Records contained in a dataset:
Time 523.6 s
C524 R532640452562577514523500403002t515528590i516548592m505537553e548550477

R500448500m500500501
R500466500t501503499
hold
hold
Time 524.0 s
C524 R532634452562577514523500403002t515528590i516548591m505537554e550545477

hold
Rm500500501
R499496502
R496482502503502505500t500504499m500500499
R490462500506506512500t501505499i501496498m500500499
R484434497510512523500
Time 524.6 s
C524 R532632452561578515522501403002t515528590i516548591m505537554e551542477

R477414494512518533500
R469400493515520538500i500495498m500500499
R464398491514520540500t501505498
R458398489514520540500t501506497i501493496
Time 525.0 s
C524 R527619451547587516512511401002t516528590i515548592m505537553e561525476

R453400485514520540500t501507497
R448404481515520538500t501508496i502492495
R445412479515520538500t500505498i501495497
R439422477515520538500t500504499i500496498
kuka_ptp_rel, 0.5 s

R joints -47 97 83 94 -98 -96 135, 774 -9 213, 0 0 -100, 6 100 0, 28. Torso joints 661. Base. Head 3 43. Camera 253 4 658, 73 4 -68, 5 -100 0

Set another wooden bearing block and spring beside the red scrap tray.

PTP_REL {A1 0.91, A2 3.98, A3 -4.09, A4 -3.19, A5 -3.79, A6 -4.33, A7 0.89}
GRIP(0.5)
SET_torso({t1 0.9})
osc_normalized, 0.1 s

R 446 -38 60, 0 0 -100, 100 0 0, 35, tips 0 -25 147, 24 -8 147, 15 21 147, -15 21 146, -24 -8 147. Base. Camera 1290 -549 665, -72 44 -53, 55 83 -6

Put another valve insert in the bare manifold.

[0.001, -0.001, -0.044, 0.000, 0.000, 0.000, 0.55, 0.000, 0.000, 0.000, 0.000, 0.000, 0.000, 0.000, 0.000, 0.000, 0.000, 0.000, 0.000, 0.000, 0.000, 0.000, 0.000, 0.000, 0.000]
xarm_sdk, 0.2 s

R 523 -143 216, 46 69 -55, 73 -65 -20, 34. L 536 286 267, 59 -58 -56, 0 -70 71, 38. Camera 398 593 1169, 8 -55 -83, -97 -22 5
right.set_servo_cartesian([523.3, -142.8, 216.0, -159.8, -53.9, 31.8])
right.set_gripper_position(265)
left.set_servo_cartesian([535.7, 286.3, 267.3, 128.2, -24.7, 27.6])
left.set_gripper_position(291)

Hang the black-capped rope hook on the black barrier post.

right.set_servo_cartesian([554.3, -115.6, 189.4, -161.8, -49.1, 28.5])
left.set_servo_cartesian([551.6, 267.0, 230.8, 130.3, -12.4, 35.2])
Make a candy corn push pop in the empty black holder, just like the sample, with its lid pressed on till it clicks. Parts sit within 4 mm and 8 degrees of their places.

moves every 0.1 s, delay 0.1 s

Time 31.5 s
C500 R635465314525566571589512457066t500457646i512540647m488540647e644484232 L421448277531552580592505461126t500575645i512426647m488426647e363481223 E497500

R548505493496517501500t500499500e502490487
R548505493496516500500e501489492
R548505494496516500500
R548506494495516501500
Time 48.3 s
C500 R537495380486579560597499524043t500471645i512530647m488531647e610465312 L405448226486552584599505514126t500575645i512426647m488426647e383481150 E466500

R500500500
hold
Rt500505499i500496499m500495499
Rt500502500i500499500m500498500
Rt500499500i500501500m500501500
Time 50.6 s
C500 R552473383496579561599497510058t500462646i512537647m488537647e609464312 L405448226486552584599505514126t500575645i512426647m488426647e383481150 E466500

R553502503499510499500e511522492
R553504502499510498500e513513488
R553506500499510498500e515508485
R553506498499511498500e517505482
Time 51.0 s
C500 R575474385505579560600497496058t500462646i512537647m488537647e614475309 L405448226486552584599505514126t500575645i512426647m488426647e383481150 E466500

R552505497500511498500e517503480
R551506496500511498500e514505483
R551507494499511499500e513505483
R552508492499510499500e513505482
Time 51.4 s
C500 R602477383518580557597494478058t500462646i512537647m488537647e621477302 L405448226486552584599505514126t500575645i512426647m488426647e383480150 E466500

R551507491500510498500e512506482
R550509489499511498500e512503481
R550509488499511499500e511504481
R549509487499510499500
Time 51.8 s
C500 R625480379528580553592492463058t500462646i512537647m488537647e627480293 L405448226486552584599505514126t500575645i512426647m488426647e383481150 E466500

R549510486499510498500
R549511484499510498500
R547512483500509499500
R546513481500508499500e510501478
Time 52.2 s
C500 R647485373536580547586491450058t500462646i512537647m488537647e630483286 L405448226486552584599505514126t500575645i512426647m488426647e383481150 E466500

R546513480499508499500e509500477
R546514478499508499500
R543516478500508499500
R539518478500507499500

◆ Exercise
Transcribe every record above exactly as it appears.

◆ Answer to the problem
Time 523.6 s
C524 R532640452562577514523500403002t515528590i516548592m505537553e548550477

R500448500m500500501
R500466500t501503499
hold
hold
Time 524.0 s
C524 R532634452562577514523500403002t515528590i516548591m505537554e550545477

hold
Rm500500501
R499496502
R496482502503502505500t500504499m500500499
R490462500506506512500t501505499i501496498m500500499
R484434497510512523500
Time 524.6 s
C524 R532632452561578515522501403002t515528590i516548591m505537554e551542477

R477414494512518533500
R469400493515520538500i500495498m500500499
R464398491514520540500t501505498
R458398489514520540500t501506497i501493496
Time 525.0 s
C524 R527619451547587516512511401002t516528590i515548592m505537553e561525476

R453400485514520540500t501507497
R448404481515520538500t501508496i502492495
R445412479515520538500t500505498i501495497
R439422477515520538500t500504499i500496498
kuka_ptp_rel, 0.5 s

R joints -47 97 83 94 -98 -96 135, 774 -9 213, 0 0 -100, 6 100 0, 28. Torso joints 661. Base. Head 3 43. Camera 253 4 658, 73 4 -68, 5 -100 0

Set another wooden bearing block and spring beside the red scrap tray.

PTP_REL {A1 0.91, A2 3.98, A3 -4.09, A4 -3.19, A5 -3.79, A6 -4.33, A7 0.89}
GRIP(0.5)
SET_torso({t1 0.9})
osc_normalized, 0.1 s

R 446 -38 60, 0 0 -100, 100 0 0, 35, tips 0 -25 147, 24 -8 147, 15 21 147, -15 21 146, -24 -8 147. Base. Camera 1290 -549 665, -72 44 -53, 55 83 -6

Put another valve insert in the bare manifold.

[0.001, -0.001, -0.044, 0.000, 0.000, 0.000, 0.55, 0.000, 0.000, 0.000, 0.000, 0.000, 0.000, 0.000, 0.000, 0.000, 0.000, 0.000, 0.000, 0.000, 0.000, 0.000, 0.000, 0.000, 0.000]
xarm_sdk, 0.2 s

R 523 -143 216, 46 69 -55, 73 -65 -20, 34. L 536 286 267, 59 -58 -56, 0 -70 71, 38. Camera 398 593 1169, 8 -55 -83, -97 -22 5
right.set_servo_cartesian([523.3, -142.8, 216.0, -159.8, -53.9, 31.8])
right.set_gripper_position(265)
left.set_servo_cartesian([535.7, 286.3, 267.3, 128.2, -24.7, 27.6])
left.set_gripper_position(291)

Hang the black-capped rope hook on the black barrier post.

right.set_servo_cartesian([554.3, -115.6, 189.4, -161.8, -49.1, 28.5])
left.set_servo_cartesian([551.6, 267.0, 230.8, 130.3, -12.4, 35.2])
Make a candy corn push pop in the empty black holder, just like the sample, with its lid pressed on till it clicks. Parts sit within 4 mm and 8 degrees of their places.

moves every 0.1 s, delay 0.1 s

Time 31.5 s
C500 R635465314525566571589512457066t500457646i512540647m488540647e644484232 L421448277531552580592505461126t500575645i512426647m488426647e363481223 E497500

R548505493496517501500t500499500e502490487
R548505493496516500500e501489492
R548505494496516500500
R548506494495516501500
Time 48.3 s
C500 R537495380486579560597499524043t500471645i512530647m488531647e610465312 L405448226486552584599505514126t500575645i512426647m488426647e383481150 E466500

R500500500
hold
Rt500505499i500496499m500495499
Rt500502500i500499500m500498500
Rt500499500i500501500m500501500
Time 50.6 s
C500 R552473383496579561599497510058t500462646i512537647m488537647e609464312 L405448226486552584599505514126t500575645i512426647m488426647e383481150 E466500

R553502503499510499500e511522492
R553504502499510498500e513513488
R553506500499510498500e515508485
R553506498499511498500e517505482
Time 51.0 s
C500 R575474385505579560600497496058t500462646i512537647m488537647e614475309 L405448226486552584599505514126t500575645i512426647m488426647e383481150 E466500

R552505497500511498500e517503480
R551506496500511498500e514505483
R551507494499511499500e513505483
R552508492499510499500e513505482
Time 51.4 s
C500 R602477383518580557597494478058t500462646i512537647m488537647e621477302 L405448226486552584599505514126t500575645i512426647m488426647e383480150 E466500

R551507491500510498500e512506482
R550509489499511498500e512503481
R550509488499511499500e511504481
R549509487499510499500
Time 51.8 s
C500 R625480379528580553592492463058t500462646i512537647m488537647e627480293 L405448226486552584599505514126t500575645i512426647m488426647e383481150 E466500

R549510486499510498500
R549511484499510498500
R547512483500509499500
R546513481500508499500e510501478
Time 52.2 s
C500 R647485373536580547586491450058t500462646i512537647m488537647e630483286 L405448226486552584599505514126t500575645i512426647m488426647e383481150 E466500

R546513480499508499500e509500477
R546514478499508499500
R543516478500508499500
R539518478500507499500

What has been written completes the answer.